Foreign fevers, shot and shell

Last night, I rented The Pentagon Papers, the 2003 (made for TV?) movie about Daniel Ellsberg’s leaking of the top secret 7,000 page history of the war in Vietnam, prepared by the Pentagon. The document, colloquially known as the Pentagon papers, exposed widespread deception by the government that spanned four presedential administrations. Although being one the most compelling stories of whistle blowing in the history of the U.S., it’s hard to imagine the movie being worse than it is—it is quite possibly the worst movie I’ve seen in years. And yet, when the New York Times Co. v. United States Supreme Court decision was read, in which the press’s right to publish the classified report was affirmed, I couldn’t help from being moved.

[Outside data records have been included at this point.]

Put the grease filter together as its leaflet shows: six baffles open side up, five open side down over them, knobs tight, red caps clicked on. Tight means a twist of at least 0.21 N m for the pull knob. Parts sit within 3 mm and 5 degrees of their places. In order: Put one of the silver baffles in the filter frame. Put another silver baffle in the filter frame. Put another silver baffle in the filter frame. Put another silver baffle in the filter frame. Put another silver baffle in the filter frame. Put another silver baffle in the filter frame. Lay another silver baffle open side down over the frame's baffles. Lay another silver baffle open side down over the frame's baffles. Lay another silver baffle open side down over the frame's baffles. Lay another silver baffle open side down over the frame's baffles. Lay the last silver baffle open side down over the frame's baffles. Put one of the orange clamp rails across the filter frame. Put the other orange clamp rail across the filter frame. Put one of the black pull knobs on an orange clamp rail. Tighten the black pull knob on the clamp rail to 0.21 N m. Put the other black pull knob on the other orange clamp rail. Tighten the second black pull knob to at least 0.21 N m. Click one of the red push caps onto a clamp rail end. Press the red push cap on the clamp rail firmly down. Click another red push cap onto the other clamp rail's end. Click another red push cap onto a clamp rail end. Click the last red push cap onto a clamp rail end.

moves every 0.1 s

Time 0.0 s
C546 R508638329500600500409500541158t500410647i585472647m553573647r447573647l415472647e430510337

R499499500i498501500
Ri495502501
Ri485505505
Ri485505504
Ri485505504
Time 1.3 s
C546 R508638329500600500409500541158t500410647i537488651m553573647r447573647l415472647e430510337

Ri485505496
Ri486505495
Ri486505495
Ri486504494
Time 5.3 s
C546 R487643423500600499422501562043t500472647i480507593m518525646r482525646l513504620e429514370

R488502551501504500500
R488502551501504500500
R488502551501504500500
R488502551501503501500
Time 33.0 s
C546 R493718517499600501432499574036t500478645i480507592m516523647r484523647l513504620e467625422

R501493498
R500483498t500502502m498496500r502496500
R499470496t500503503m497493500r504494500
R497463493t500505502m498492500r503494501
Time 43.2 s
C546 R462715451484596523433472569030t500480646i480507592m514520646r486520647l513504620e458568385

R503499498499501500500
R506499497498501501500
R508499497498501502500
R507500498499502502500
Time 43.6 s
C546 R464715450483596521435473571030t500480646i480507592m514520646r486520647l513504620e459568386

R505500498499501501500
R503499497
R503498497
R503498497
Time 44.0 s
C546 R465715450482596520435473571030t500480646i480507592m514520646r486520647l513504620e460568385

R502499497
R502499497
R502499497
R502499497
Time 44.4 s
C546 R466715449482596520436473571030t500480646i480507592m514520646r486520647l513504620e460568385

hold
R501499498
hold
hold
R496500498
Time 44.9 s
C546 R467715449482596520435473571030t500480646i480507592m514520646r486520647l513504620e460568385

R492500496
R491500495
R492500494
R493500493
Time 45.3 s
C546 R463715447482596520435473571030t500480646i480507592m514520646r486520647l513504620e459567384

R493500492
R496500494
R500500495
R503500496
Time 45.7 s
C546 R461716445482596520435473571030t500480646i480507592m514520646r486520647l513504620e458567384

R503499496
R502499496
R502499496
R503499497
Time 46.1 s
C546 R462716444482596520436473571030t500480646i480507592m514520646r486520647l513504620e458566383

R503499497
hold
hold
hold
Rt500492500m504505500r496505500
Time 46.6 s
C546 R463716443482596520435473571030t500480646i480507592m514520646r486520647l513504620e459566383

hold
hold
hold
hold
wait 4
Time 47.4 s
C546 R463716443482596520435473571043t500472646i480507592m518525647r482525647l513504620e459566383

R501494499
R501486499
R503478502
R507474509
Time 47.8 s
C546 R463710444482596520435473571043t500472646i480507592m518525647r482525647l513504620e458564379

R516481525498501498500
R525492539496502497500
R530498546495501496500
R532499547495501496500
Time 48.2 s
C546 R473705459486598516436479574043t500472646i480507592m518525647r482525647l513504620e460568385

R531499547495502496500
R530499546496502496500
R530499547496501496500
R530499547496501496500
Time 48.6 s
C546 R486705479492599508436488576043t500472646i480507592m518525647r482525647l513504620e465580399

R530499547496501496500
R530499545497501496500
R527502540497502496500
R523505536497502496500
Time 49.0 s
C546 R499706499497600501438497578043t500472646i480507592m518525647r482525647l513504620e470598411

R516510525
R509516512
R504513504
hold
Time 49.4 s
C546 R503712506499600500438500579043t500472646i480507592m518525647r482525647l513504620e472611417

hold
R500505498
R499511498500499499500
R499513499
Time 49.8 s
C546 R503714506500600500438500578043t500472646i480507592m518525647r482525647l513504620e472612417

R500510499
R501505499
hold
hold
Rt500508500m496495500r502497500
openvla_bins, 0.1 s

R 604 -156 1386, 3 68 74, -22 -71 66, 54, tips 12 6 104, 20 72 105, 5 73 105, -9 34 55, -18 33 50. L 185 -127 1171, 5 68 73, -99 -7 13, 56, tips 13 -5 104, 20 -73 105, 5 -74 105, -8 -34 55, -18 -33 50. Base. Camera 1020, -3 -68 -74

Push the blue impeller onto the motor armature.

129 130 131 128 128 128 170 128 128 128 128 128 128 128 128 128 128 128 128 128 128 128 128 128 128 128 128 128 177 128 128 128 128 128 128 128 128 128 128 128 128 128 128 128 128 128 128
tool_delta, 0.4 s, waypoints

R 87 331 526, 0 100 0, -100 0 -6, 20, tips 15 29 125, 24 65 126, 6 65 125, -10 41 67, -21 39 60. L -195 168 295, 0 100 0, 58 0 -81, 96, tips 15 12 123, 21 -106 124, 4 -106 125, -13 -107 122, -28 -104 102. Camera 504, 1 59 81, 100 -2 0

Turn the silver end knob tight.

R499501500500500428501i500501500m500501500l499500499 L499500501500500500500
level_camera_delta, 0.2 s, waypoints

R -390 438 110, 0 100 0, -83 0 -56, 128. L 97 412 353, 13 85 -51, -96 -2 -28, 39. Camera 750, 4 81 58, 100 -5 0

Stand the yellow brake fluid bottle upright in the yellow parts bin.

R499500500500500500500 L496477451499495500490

Justice Black wrote in his opinion (emphasis added):

In the First Amendment the Founding Fathers gave the free press the protection it must have to fulfill its essential role in our democracy. The press was to serve the governed, not the governors. The Government’s power to censor the press was abolished so that the press would remain forever free to censure the Government. The press was protected so that it could bare the secrets of government and inform the people. Only a free and unrestrained press can effectively expose deception in government. And paramount among the responsibilities of a free press is the duty to prevent any part of the government from deceiving the people and sending them off to distant lands to die of foreign fevers and foreign shot and shell. In my view, far from deserving condemnation for their courageous reporting, the New York Times and the Washington Post, and other newspapers should be commended for serving the purpose that the Founding Fathers saw so clearly. In revealing the workings of government that led to the Vietnam war, the newspapers nobly did precisely that which the Founders hoped and trusted they would do.

Our contemporary press is negligent in this paramount responsibility. We’ve seen the withholding of stories of illegal wiretapping of U.S. citizens, circular corroboration with the administration in the mythical threat of WMD in Iraq, withholding of stories of illegal prisons overseas and “extraordinary rendition”. We now see the New York Times headline: Deadliest Bomb in Iraq is Made by Iran, US Says. The press has cowed under powers of the governed and the consquences have been apparent.